Two other groups will probably see more sex reveals in the future, as there are only a few worldwide. hominids are the group of living and extinct apes that humans belong to. Lucy, a famous hominid, was sexed by half a pelvis. What if Lucy was Larry?

It can be difficult to analyse the DNA of hominids as it can degrade to the point where there is little left to analyse. This is where the tooth is made. The team that developed the technique says that enamel can survive compared to DNA.

The grave of the Viking warrior is in Birka, Sweden. There is a photograph

The same genetic difference is used in tooth enamel analysis. Amelogenin is a component of tooth enamel and is produced by the AMELX and AMELY genes. A gentle acid and their chemical make-up can be used to remove parts of the peptides from the tooth. Lugli says that it is revolutionising bioanthropology because we now have an instrument for determining the sex of humans.

Children are so hard to sex reliably that they are likely to see an increase in sex determinations. A team from the University of Colorado Denver established the sex of a 10,000-year-old infant girl from her tooth enamel. She was found in a grave full of shell beads and stone pendants, which showed that babies were valued more than girls in the old age.

Is the Lovers of Modena evidence of a same-sex relationship? The love of the Lovers is being called into question, like how the Birka Viking's warrior credentials became the subject of controversy when her sex was published. They could be brothers because of the failed analysis. The authors of the study think they might have been involved in a fight. Lugli and his colleagues were not buried in a military cemetery. The dead did not show signs of repeated combat, there were both men and women and a child. The soldier hypothesis was revived.

There was an in-depth analysis of the injuries and a skeleton that they thought was a man. He says that their interpretation was mostly from a historical perspective. He thinks it is unlikely that their parents would show their love at that time. Anything is possible.

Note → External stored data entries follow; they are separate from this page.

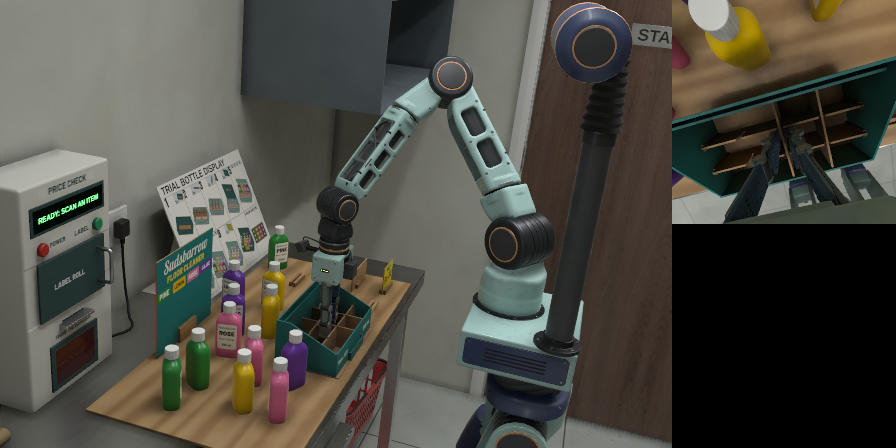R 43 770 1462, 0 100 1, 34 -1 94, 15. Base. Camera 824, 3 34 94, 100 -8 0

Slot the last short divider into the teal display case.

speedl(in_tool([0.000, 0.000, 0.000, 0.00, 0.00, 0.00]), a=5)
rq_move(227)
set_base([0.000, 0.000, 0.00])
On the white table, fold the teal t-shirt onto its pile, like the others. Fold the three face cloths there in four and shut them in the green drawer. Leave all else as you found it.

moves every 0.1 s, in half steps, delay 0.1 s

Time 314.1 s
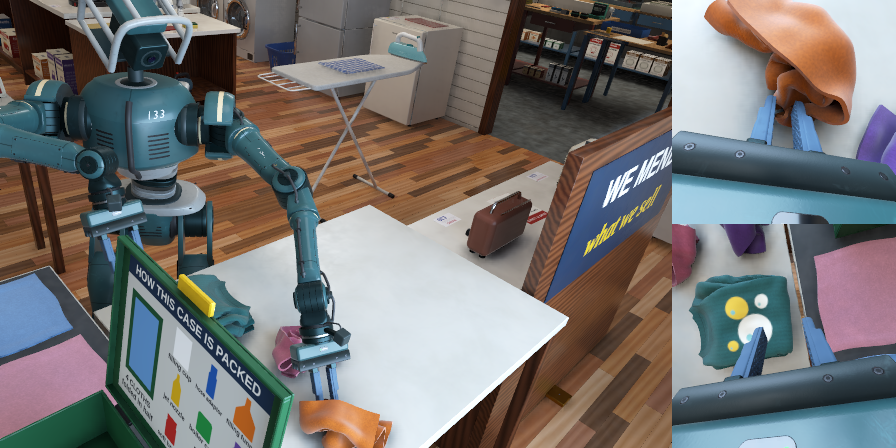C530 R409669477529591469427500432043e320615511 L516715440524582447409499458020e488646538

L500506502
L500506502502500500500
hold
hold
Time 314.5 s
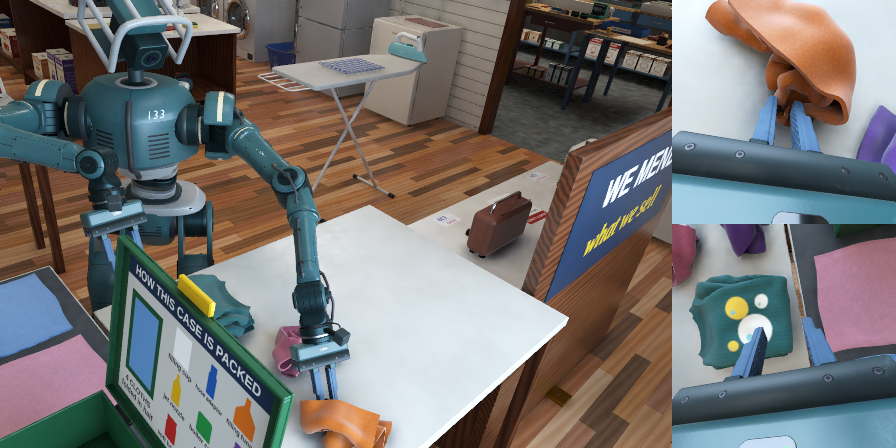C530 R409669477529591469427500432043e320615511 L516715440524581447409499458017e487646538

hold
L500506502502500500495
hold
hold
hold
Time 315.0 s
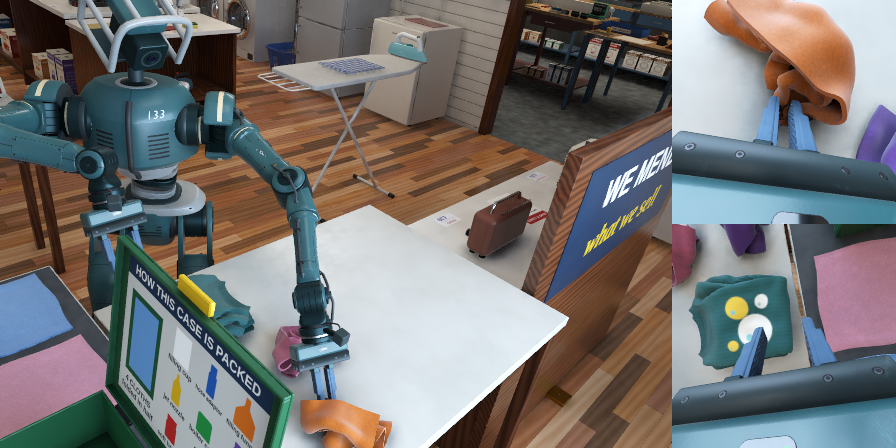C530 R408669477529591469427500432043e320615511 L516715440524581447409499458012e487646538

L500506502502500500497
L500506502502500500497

The dead do not bury themselves. They don't excavate themselves either. Pamela L Geller is a bioarchaeologist at the University of Miami and she says that there is a lack of creativity about how other people lived their lives.

Scientific methods can take away some of the guesswork, but there are still some things we don't know about the past. People's sense of identity is one of those things. Archaeologists can only attempt to reconstruct the lives of past people based on the available data. Gardea says it's about respect for the people of the past. He says that every grave tells a different story because they were all real humans. They had their own unique lives.

The article was amended in January of 2022. An image captioned as showing a facial reconstruction of a Viking- Age woman buried atNordre Kjlen, Norway, was earlier miscaptioned as showing a reconstruction of a Viking woman found at Birka, Sweden.